Se trata de un cerdo ligeramente  caramelizado que se guisa en una reducción a base de caldo y salsa de soja. Es un plato que combina el dulce y el salado de maravilla, así que si os gusta experimentar con ese tipo de sabores, no dejéis de probar este. Este es un plato muy apreciado en mi casa, y la receta la he ido perfeccionando a lo largo del tiempo, después de probar varias y que ninguna me acabara de convencer.

Se sirve con una guarnición de arroz blanco de grano largo procedente de Tailandia, conocido como arroz Thai o arroz jazmín. Es muy aromático y pega con cualquier plato de pescado o carne; le da un toque especial. Además, el arroz es uno de los alimentos básicos de la dieta tailandesa, y de él obtienen su principal aporte de carbohidratos. Combinado con proteínas, como el cerdo en este caso, es un plato principal sano y equilibrado (Bueno, este en concreto lleva caramelo, pero os saltáis el postre y listo jaja). Y para los que aún piensan que el arroz engorda, sacaros ese mito de la cabeza!

Por mi parte, soy una fan absoluta de la comida china, japonesa, tailandesa y vietnamita entre otras, y muchas veces me he sentido decepcionada por los restaurantes en los que he comido. Claro que puedo pagar un pastón y comer bien, seguro que encontraría mil recomendaciones en internet.

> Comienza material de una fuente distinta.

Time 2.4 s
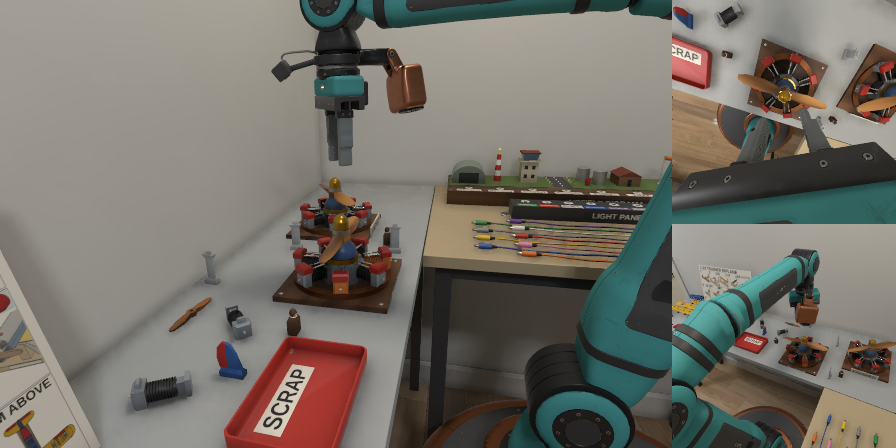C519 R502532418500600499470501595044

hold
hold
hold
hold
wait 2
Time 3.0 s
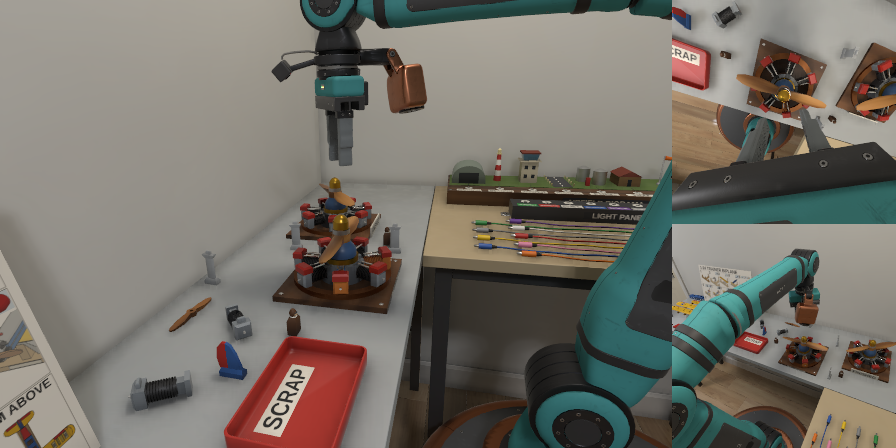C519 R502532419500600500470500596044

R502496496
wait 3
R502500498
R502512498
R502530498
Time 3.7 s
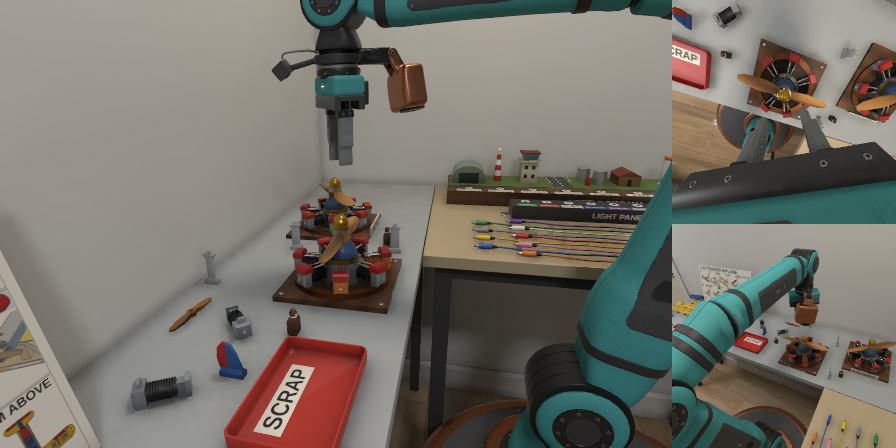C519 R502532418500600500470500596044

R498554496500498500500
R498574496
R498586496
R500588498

Pero yo hablo de restaurantes asequibles, restaurantes para estudiantes como yo, que hacen malabares para ajustar el presupuesto cuando salen. Por eso acabé por lanzarme a la preparación casera. Y la verdad es que cuando decides experimentar con una cocina distinta a la que acostumbras, es increíble la de técnicas e ingredientes nuevos que descubres.

Últimamente, mis experimentos van de Sushi. Lo adoro, pero no me puedo permitir gastar 15 euros a cada vez que me apetece para además quedarme con hambre. Lo he preparado tres veces en casa hasta la fecha, y es mil veces más gratificante comerlo después. Además, le tengo echado el ojo a un curso genial que se hace aquí en Valencia, en concreto ESTE por si a alguien le pudiera interesar. Así que espero poder hablaros pronto de mi experiencia con estos pequeños bocados (los mejores bocados inventados jamás) y quizás animaros a prepararlos en casa.

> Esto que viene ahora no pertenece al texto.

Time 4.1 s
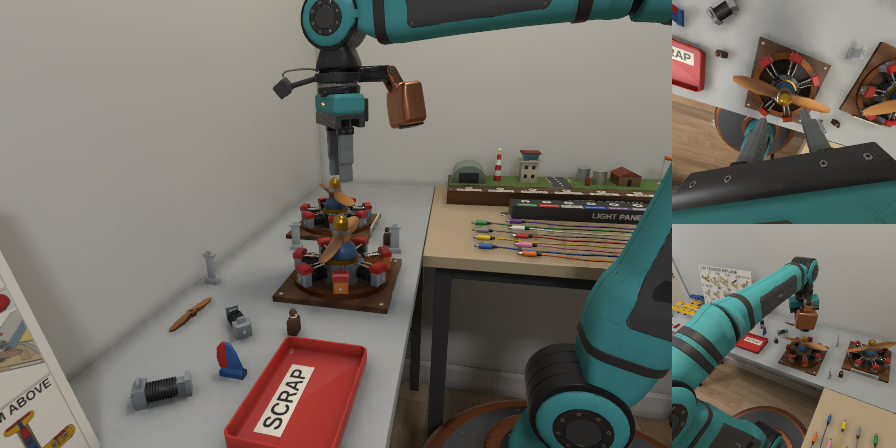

Mientras tanto, vamos abriendo el apetito con esta delicia dulce y salada que no os decepcionará, palabra de bloguera cocinera.

Cerdo caramelizado al estilo tailandés

Ingredientes (Para 4 personas)

Para la carne
  • 800g de carne de cerdo tierna y sin hueso (solomillo, magro, filete...)
  • 2 zanahorias medianas
  • 1/2 pimiento verde
  • 1 cebolla mediana
  • 3 cucharadas de aceite de oliva suave
  • 400g de arroz Thai (arroz oriental, arroz jazmín...)

Para el caramelo
  • 90g de azúcar blanco
  • 100ml de agua

Para la salsa
  • 500ml de agua
  • 10 cucharadas de salsa de soja (unos 120g)
  • 1 cubo de caldo de carne (esos daditos de concentrado que se usan para hacer trampa jeje)
  • 2 cucharadas de mezcla 5 especias (cassia, anís estrellado, jengibre, clavo de olor e hinojo)


Paso a paso

Pelamos y picamos la cebolla finamente. Pelamos las zanahorias y las cortamos en rodajas finas. Cortamos el pimiento verde en tiras. Reservamos. Calentamos en una olla tipo wok (aunque una normal sirve también) las tres cucharadas de aceite, mientras laminamos la carne de cerdo.


Sofreímos la carne y las verduras un par de minutos a fuego alto, para sellar la carne y evitar que pierda sus jugos. Por dentro debe estar cruda. Retiramos del fuego y reservamos.


En una cacerola, mezclamos los 500ml de agua, la salsa de soja, el cubo de caldo y las especias. Removemos y ponemos a calentar. Mientras llega a ebullición, cogemos la misma olla en la que hemos sofrito la carne y vamos preparando el caramelo. Vertemos el agua y el azúcar y subimos el fuego al máximo, sin dejar de remover. En un par de minutos, se empezará a formar un caramelo líquido y ligeramente dorado. Antes de que oscurezca mucho (si se quema, amarga) vertemos el caldo que ya debe estar hirviendo (mucho cuidado con las salpicaduras de caramelo) y mezclamos bien.


Dejamos esta mezcla a fuego medio-alto durante al menos diez minutos o hasta que el caldo se haya reducido a la mitad. Mientras tanto, ponemos una olla con abundante agua a hervir, y cuando llegue a ebullición, vertemos el arroz y seguimos las instrucciones de cocción del paquete (normalmente unos 15-18 minutos).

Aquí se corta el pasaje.